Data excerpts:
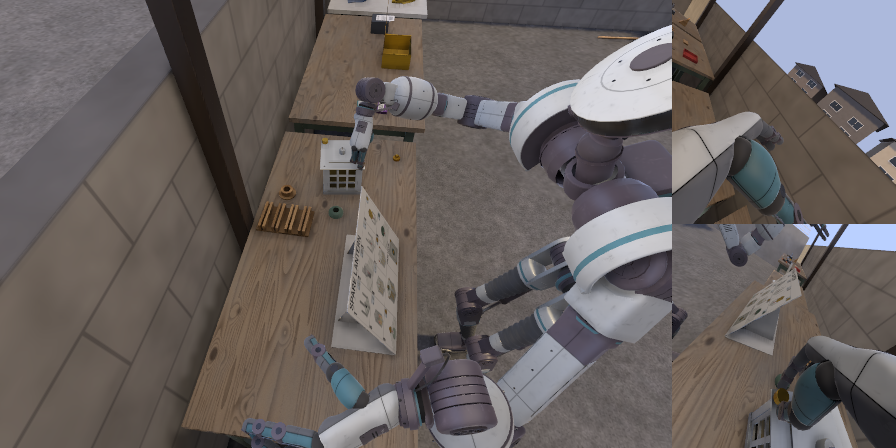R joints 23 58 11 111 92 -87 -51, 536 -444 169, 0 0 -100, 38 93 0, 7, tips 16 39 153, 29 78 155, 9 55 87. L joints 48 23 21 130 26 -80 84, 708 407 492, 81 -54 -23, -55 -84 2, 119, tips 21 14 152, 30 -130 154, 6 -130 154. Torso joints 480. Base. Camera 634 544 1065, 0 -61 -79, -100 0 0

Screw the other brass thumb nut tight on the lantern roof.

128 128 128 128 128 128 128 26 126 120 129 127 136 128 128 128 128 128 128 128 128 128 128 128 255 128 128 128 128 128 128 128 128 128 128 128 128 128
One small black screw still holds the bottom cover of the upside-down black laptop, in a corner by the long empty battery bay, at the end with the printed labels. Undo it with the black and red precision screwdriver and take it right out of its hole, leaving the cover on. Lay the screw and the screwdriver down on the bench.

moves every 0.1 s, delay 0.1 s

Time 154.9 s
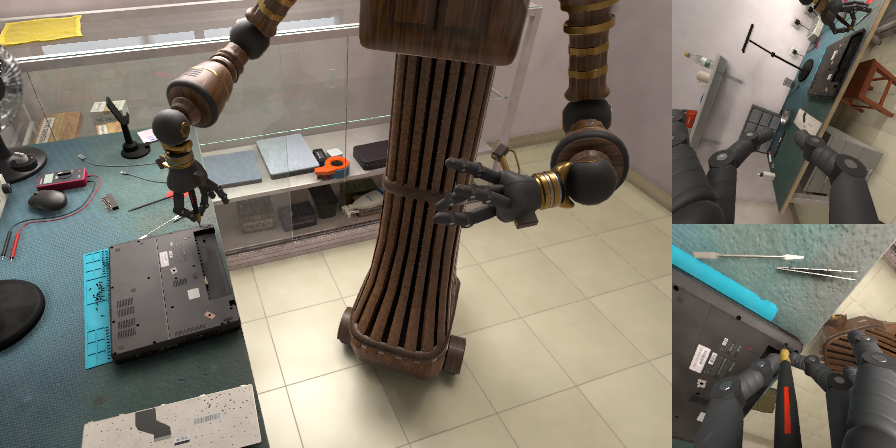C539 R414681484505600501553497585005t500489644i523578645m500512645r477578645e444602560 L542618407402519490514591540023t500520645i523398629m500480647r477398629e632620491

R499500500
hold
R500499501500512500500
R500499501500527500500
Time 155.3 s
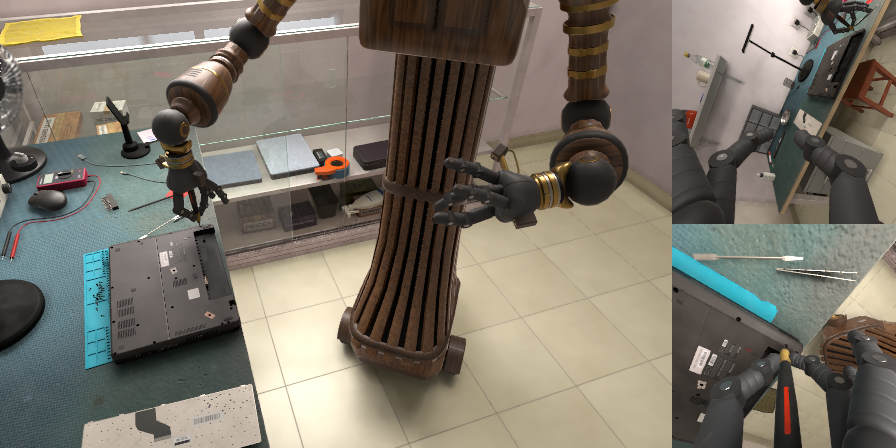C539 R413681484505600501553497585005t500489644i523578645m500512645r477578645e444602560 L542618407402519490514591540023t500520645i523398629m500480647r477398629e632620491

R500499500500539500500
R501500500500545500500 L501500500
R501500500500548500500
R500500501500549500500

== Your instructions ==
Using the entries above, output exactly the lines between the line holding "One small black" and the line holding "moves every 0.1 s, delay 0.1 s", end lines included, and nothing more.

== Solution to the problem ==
One small black screw still holds the bottom cover of the upside-down black laptop, in a corner by the long empty battery bay, at the end with the printed labels. Undo it with the black and red precision screwdriver and take it right out of its hole, leaving the cover on. Lay the screw and the screwdriver down on the bench.

moves every 0.1 s, delay 0.1 s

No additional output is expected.